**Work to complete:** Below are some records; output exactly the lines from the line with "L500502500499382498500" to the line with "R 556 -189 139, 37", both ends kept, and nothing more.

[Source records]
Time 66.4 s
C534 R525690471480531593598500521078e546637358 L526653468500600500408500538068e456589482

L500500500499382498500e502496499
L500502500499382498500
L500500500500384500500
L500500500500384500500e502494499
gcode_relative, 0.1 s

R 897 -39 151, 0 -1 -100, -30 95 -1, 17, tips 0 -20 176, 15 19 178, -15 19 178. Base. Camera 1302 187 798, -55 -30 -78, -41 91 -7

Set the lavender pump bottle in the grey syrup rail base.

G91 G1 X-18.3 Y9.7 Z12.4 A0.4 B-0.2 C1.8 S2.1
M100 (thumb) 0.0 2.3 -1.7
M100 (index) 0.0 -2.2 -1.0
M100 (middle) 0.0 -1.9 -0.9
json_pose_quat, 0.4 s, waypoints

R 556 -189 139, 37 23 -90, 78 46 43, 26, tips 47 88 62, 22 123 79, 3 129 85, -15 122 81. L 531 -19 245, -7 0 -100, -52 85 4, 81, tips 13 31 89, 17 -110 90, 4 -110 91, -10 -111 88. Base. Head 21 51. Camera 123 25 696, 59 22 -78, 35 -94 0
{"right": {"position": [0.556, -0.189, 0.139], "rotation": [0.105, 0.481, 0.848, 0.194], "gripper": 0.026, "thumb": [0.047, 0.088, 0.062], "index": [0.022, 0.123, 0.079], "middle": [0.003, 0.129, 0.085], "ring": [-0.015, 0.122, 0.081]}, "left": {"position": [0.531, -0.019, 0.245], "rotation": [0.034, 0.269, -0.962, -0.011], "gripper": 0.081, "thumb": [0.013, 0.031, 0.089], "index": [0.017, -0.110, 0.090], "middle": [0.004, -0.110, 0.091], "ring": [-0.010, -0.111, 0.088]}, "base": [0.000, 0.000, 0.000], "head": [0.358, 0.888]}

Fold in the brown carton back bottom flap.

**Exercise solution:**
L500502500499382498500
L500500500500384500500
L500500500500384500500e502494499
gcode_relative, 0.1 s

R 897 -39 151, 0 -1 -100, -30 95 -1, 17, tips 0 -20 176, 15 19 178, -15 19 178. Base. Camera 1302 187 798, -55 -30 -78, -41 91 -7

Set the lavender pump bottle in the grey syrup rail base.

G91 G1 X-18.3 Y9.7 Z12.4 A0.4 B-0.2 C1.8 S2.1
M100 (thumb) 0.0 2.3 -1.7
M100 (index) 0.0 -2.2 -1.0
M100 (middle) 0.0 -1.9 -0.9
json_pose_quat, 0.4 s, waypoints

R 556 -189 139, 37 23 -90, 78 46 43, 26, tips 47 88 62, 22 123 79, 3 129 85, -15 122 81. L 531 -19 245, -7 0 -100, -52 85 4, 81, tips 13 31 89, 17 -110 90, 4 -110 91, -10 -111 88. Base. Head 21 51. Camera 123 25 696, 59 22 -78, 35 -94 0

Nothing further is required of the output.